Friday, July 23, 2010

Which side are you on? #3

"It is better to vote for what you want and not get it than it is to vote for what you don't want and get it." - Eugene V. Debs

Updated Another thing that brought forth the issue of Which side are you on? was something I expect you heard about: the Politico article that claimed that
[i]n private conversations, White House officials are contemptuous of what they see as liberal lamentations unhinged from historical context or contemporary political realities.
That was taken as a slap against anyone, especially among lefty bloggers, claiming the description of progressive who was critical of Obama's performance in office. It was greeted in some such quarters with a loud harrumph.

In case anyone missed the White House message, earlier in the same Politico piece, in a less-noted reference, was found the assertion by "a top Obama adviser" that progressive dissatisfaction with Obama is driven in part by "the culture of immediate gratification."

Or, to put it more bluntly, if you are not prepared to just shut up except to celebrate everything Obama, you're to be dismissed as an impatient child who just doesn't understand the real world. After all, Daddy knows best.

That is how they think of us. In their minds, we are not citizens to be engaged or commentators to be considered, we are troops to be deployed on behalf of their agenda and, failing that, unimportant know-nothings to be ignored - except, occasionally, to be the selective target of sneers deployed in a woebegone attempt to prove their conservative bona fides to the reactionaries they are perpetually trying to flatter.

Breathlessly eager to be done with the darkness of George Bush, too many of us put our faith in the good intentions of - and to that same degree our futures in the hands of - the cockamamie idea that if only we'd get a few more "good Democrats" in office, all would be well. When our collective ego got stroked by being told "We are the change we've been waiting for," we took the bait.

And they set the hook.

Yet still, now, there are so many, so many loyalists still welcoming the digging in of the barb, so many who are as eager as adoring puppies to take whatever they are offered, no matter how little it is or how much that little by its nature is actually destructive of future progress: So many even now have failed to learn that something is not always better than nothing. The times are still dark.

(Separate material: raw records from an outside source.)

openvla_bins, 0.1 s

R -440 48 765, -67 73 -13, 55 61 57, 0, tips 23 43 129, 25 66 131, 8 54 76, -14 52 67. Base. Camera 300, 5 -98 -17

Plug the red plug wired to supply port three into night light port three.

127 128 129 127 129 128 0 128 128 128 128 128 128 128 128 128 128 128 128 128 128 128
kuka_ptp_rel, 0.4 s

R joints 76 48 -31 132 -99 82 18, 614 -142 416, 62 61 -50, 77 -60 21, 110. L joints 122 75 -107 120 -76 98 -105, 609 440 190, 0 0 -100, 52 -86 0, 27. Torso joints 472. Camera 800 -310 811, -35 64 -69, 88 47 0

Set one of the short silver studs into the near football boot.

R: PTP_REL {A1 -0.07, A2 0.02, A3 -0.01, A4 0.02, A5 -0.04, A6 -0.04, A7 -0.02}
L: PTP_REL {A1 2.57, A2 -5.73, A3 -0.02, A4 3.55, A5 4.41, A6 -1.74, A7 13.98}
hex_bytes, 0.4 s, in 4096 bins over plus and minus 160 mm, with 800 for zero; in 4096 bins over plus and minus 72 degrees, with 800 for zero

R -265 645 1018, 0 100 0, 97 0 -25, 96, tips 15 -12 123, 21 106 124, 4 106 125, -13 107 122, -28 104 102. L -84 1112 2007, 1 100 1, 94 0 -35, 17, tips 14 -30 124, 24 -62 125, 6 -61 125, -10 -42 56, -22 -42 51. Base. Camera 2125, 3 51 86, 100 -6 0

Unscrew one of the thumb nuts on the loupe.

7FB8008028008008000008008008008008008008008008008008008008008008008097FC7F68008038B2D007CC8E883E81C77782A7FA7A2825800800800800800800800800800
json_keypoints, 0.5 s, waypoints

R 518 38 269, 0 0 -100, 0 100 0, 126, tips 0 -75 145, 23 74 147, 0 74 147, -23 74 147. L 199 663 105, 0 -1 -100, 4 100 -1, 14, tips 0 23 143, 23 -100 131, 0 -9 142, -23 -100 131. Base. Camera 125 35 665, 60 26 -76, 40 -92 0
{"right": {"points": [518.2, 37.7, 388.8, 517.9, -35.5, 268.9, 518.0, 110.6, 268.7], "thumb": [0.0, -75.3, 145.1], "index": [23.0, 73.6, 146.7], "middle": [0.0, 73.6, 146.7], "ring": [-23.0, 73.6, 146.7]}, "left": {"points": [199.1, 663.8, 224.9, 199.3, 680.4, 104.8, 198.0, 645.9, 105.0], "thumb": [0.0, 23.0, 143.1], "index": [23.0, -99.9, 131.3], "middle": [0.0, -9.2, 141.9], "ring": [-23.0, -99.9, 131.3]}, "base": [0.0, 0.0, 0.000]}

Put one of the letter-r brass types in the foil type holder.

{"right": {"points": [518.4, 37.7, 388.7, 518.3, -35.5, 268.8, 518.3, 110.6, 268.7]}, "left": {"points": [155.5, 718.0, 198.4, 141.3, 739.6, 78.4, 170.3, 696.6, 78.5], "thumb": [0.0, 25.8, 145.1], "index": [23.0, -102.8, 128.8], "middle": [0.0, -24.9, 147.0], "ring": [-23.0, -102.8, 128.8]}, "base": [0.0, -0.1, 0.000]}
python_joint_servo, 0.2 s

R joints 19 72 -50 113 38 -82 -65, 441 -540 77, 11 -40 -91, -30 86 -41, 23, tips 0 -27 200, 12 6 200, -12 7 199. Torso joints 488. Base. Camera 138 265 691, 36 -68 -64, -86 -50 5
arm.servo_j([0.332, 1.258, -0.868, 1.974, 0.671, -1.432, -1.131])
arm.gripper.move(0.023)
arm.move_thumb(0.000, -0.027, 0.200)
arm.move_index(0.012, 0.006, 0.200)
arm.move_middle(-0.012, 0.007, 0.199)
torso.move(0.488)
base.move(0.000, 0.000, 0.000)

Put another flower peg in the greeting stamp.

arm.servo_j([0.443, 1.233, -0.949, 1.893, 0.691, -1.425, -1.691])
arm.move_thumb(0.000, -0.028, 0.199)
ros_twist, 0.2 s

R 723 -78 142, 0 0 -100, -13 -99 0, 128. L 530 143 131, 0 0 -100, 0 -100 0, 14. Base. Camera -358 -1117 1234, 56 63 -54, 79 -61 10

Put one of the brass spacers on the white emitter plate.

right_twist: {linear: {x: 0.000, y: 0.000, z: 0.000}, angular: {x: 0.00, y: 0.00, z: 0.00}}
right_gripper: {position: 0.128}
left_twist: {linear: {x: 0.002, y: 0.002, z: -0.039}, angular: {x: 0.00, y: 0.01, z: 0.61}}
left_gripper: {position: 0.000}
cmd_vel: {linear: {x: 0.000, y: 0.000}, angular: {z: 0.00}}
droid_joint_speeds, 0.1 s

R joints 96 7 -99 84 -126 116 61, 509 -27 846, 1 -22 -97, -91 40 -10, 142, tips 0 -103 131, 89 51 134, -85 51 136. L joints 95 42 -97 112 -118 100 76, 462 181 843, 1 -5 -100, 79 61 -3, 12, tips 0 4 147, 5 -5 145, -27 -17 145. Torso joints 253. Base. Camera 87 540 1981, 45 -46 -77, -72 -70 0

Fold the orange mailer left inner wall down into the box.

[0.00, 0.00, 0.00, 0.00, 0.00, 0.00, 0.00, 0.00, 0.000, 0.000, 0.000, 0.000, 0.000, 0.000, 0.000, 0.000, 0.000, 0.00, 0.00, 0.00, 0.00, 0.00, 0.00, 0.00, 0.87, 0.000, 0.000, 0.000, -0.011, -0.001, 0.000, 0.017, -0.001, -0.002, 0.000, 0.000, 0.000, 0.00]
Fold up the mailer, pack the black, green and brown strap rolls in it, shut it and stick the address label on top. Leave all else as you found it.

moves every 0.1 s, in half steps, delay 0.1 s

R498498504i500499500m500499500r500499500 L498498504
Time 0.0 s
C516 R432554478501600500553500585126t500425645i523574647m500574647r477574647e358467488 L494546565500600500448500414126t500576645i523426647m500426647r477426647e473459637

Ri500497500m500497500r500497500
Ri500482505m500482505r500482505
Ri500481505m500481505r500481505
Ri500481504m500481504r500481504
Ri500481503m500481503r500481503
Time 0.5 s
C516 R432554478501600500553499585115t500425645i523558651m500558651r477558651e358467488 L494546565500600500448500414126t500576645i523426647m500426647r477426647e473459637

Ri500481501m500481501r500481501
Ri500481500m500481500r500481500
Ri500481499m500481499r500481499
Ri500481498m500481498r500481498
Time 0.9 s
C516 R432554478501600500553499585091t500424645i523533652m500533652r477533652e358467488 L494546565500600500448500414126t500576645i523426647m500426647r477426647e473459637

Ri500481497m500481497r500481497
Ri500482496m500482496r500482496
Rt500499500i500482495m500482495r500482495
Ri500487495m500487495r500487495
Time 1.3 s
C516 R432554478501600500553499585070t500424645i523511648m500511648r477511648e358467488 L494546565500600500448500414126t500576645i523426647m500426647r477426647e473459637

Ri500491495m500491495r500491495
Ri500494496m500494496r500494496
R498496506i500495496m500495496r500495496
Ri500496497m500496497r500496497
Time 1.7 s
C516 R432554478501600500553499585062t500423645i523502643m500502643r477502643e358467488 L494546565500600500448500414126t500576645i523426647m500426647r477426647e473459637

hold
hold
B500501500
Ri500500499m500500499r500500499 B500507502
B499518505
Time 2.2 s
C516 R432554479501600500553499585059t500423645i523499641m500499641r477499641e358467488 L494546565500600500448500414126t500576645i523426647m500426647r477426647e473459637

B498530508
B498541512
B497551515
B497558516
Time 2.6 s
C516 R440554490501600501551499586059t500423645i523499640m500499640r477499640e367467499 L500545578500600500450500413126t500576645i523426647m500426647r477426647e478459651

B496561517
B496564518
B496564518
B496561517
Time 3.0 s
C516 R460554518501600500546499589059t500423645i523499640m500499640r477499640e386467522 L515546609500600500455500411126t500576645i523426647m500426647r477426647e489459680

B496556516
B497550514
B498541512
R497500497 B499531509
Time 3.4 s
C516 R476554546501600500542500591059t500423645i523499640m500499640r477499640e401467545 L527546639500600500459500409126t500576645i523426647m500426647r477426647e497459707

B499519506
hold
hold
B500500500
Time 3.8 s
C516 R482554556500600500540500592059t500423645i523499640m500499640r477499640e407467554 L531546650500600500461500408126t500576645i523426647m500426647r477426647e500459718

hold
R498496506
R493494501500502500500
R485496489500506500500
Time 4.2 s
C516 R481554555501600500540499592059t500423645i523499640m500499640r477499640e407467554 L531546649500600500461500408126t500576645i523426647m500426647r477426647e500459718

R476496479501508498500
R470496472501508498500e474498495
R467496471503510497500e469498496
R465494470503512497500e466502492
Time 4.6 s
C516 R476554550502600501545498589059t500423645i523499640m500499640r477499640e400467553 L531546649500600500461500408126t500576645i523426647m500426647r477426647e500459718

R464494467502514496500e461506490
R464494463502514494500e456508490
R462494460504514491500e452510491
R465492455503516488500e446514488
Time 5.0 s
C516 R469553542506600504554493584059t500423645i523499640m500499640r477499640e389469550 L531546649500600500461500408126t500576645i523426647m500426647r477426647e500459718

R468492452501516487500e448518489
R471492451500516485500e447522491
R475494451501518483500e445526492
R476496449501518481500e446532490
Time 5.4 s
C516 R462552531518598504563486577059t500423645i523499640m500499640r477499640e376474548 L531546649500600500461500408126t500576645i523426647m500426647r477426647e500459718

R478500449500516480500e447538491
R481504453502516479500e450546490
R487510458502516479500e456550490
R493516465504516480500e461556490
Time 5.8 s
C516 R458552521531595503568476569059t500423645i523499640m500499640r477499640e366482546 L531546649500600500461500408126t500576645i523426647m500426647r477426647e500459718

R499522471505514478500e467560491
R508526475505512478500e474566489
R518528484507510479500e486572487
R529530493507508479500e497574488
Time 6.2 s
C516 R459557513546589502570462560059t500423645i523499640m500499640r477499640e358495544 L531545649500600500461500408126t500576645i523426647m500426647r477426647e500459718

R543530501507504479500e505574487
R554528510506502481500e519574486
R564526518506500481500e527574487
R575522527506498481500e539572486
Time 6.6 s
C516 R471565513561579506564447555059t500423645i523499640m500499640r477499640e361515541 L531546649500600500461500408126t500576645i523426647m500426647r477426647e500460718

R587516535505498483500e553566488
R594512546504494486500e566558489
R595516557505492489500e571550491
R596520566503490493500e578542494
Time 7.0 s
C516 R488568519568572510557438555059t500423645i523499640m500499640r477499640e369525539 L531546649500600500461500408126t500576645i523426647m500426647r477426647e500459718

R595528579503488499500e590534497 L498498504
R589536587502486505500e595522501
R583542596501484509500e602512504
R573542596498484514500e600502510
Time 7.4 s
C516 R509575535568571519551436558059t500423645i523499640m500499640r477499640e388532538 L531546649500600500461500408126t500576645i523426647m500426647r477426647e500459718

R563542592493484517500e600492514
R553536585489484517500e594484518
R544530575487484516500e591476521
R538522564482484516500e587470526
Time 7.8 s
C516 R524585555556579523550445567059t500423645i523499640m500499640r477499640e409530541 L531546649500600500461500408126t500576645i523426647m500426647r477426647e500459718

Hillary Clinton. Timothy Geithner. Robert Gates. Rahm Emanuel. Ken Salazar. Tom Vilsack. The Obama team is peppered with old faces with old agendas and regulators carrying briefcases full of connections to industries and interests they are supposed to regulate and oversee but whose friends they actually are.

These people are not on our side, the side of the underdogs, the victims, the outsiders, the have-nots, the oppressed hungry landless. And they never will be.

Can they - at least some of them - be useful allies on particular limited causes at particular times? Yes, surely. So they still should be lobbied, petitioned, pressured. But do it knowing that when those causes are pushed to the point where they really impact the prerogatives of the powerful, you will perhaps suddenly find that your assistance no longer required, your counsel is no longer desired, your opinions are no longer regarded as having merit.

Can sufficient political and social pressure move them beyond that point, move in ways and to extents they would prefer to avoid? Absolutely. But again, know going in what will be required. Because they are not on our side.

Updated with a Footnote: In comments, JayV points to this highly-relevant commentary from December by Chris Hedges.


JayV said...

We're screwed. This still holds (from Chris Hedges last December)

Lotus said...

Thanks for the link! From the time I read War is a Force That Gives Us Meaning on I have found Chris Hedges to be someone a little too convinced of his own purity, but that trait does not itself invalidate the things he says.